Investors certainly have reason to believe a growth-to-value rotation is underway. After all, the data shows this is the case.
Accordingly, value stocks are now coming into focus for many investors. For those so inclined to seek out value today, these two top stocks are among the best in Canada. Here’s why.
Kirkland Lake Gold
The gold mining space is one that’s filled with a tremendous amount of value. The reason for this? Years of mismanagement and poor capital-allocation decisions have deterred investors from buying gold miners for some time. Additionally, gold as a commodity class hasn’t held its value as many investors expected of late.
For value investors, this is the perfect recipe to pick up some impressive long-term gains. Buying stocks when they’re unfavourable is the right time to do so. And given the valuation of Kirkland Lake Gold (TSX:KL)(NYSE:KL), it’s clear this is how the market continues to view gold miners right now.
Kirkland Lake trades at only 16 times earnings and roughly 10 times free cash flow, based on my estimates. That’s dirt cheap for any company. However, for a company that’s buoyed by rising gold prices, it’s even more so.
Kirkland Lake’s recent earnings show the power of rising gold prices on this miner’s income statement and balance sheet. The company posted earnings growth of 38% (a ridiculous level for gold miners). Additionally, revenue grew by 68% year over year, and cash flows ballooned accordingly.

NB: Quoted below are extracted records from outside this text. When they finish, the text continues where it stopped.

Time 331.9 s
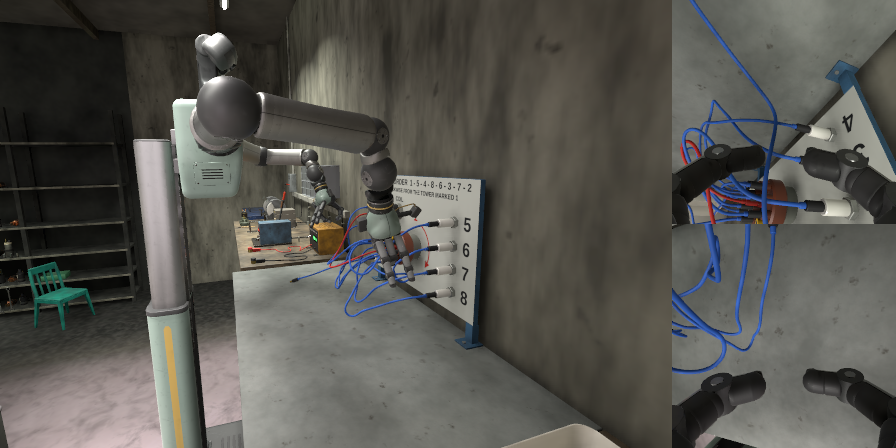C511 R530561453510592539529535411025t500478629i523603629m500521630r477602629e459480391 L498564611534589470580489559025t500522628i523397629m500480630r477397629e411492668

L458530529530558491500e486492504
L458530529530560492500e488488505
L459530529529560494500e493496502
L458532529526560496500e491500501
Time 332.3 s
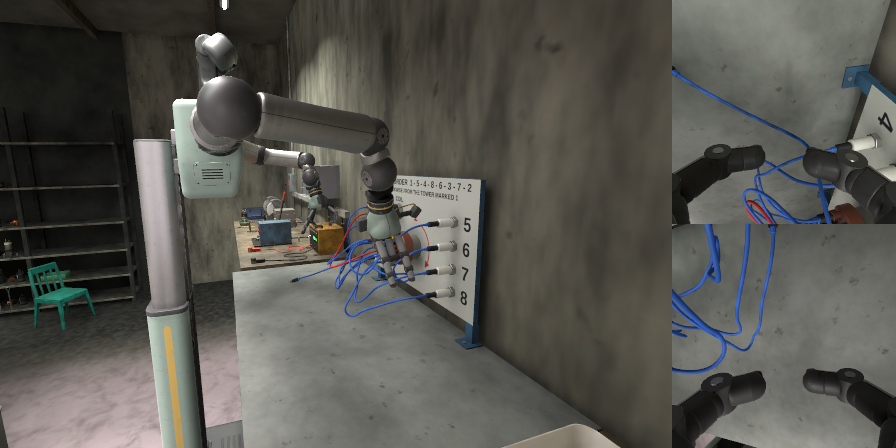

Kirkland Lake is a company that’s continued to increase its dividend rapidly of late. This is a gold miner that is returning value to shareholders instead of spending it on ridiculously overpriced projects right now. For conservative fundamental investors, what more could one want from a gold miner?

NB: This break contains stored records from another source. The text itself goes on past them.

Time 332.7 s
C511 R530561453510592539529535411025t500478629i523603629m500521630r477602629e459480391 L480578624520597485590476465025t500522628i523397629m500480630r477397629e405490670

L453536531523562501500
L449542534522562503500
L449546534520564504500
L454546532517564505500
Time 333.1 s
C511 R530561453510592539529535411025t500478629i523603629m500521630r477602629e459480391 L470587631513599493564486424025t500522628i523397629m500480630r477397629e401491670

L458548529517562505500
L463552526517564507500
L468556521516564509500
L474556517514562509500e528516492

In my view, adding exposure to high-quality gold stocks like Kirkland is a great move. Such a decision provides investors with stability and a level of portfolio defensiveness that’s hard to find.
Alimentation Couche-Tard
For long-term growth plays like Alimentation Couche-Tard (TSX:ATD.B), the pandemic has not been friendly to shareholders. Like other pandemic-stricken businesses, revenues and earnings for Couche-Tard have taken a hit, as we all drive less and less. Gas station and convenience store sales continue to suffer in this environment.
However, there’s certainly hope for investors. The pandemic reopening thesis is very strong for companies like Couche-Tard. And when cash flows return to normal, investors can expect to see capital inflows once again into this growth play.
Until then, investors remain concerned about a lack of acquisition activity for Couche-Tard. A growth-by-acquisition play, Couche-Tard brings home the bacon in terms of M&A deals. With slower deal flow of late, investors don’t have a lot to cheer about with this stock.
Accordingly, Couche-Tard’s existing dirt-cheap valuation reflects these concerns. In fact, I believe the company’s valuation more than reflects these concerns today.
Those bullish on brighter days ahead will certainly want to look at value stocks like Couche-Tard today.